In some embodiments, the polyolefins are bimodal or multimodal polyolefins. As used herein, the terms “bimodal” and “multimodal” refer to the modality of the molecular weight distribution. In some embodiments, the polymers are obtained from polymerizing olefins in a cascade of two or more polymerization reactors under different reaction conditions or by employing mixed catalyst system made from or containing two or more types of polymerization catalysts which produce, under the same polymerization conditions, polyolefins of a different molecular weight. As used herein, the “modality” indicates how many different polymerization conditions were utilized in preparing the polyolefin. In some embodiments, this modality of the molecular weight distribution is recognized as separated maxima in a gel permeation chromatography (GPC) curve. In some embodiments, this modality of the molecular weight distribution is not recognized as separated maxima in a gel permeation chromatography (GPC) curve. In some embodiments, this modality is determined by the number of different types of polymerization catalysts in a mixed polymerization catalyst system. In some embodiments and as used herein, the term “multimodal” includes bimodal. In some embodiments and in addition to the molecular weight distribution, the polyolefin polymer has a comonomer distribution. In some embodiments, the comonomer distribution is such that the average comonomer content of polymer chains with a higher molecular weight is higher than the average comonomer content of polymer chains with a lower molecular weight. In some embodiments, identical or very similar reaction conditions are employed in the polymerization reactors of the reactor cascade, thereby yielding narrow molecular weight polyolefin polymers. It is believed that in some embodiments, a cascade of polymerization reactors operating at different reaction conditions presents different residence times for individual polyolefin particles in different reactors and varies the composition of the individual polyolefin particles.
In some embodiments, the polymerization methods are selected from the group consisting of solution processes, suspension processes, and gas-phase processes. In some embodiments, the polymerization is carried out batchwise or continuously in two or more stages. In some embodiments, the polymerization method is gas-phase polymerization or suspension polymerization. In some embodiments, the gas-phase polymerization uses gas-phase fluidized-bed reactors or multi-zone circulating gas-phase reactors. In some embodiments, the suspension polymerization uses loop reactors or stirred tank reactors.

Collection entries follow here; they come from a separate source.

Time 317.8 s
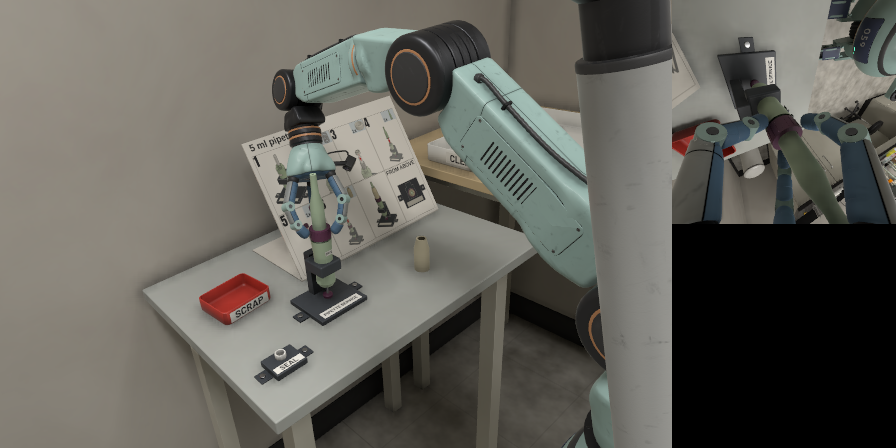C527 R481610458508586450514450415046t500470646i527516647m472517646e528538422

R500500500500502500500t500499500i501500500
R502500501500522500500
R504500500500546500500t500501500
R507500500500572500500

In some embodiments, the polyolefin composition is made from or contains bimodal or multimodal polyolefins prepared in gas-phase polymerization. In some embodiments, the bimodal or multimodal polyolefins are prepared in a multi-zone circulating gas-phase reactor. In some embodiments, the bimodal or multimodal polyolefins are prepared in a reactor cascade of two or more gas-phase polymerization reactors, alternatively a reactor cascade of two or more fluidized-bed reactors, alternatively a reactor cascade including a multi-zone circulating gas-phase reactor and one or more different gas-phase polymerization reactors, alternatively a cascade of first one or more suspension polymerization reactors and subsequently one or more gas-phase polymerization reactors. In some embodiments, the gas-phase polymerization reactors are fluidized-bed reactors. In some embodiments, the suspension polymerization reactors are loop reactors.
In some embodiments, the apparatus for preparing the bimodal or multimodal polyolefins includes a gas-phase polymerization reactor which includes a riser unit, wherein growing polymer particles flow upwards under fluidization, fast fluidization or transport conditions, and a downcomer, wherein the growing polymer particles flow downward in a densified form.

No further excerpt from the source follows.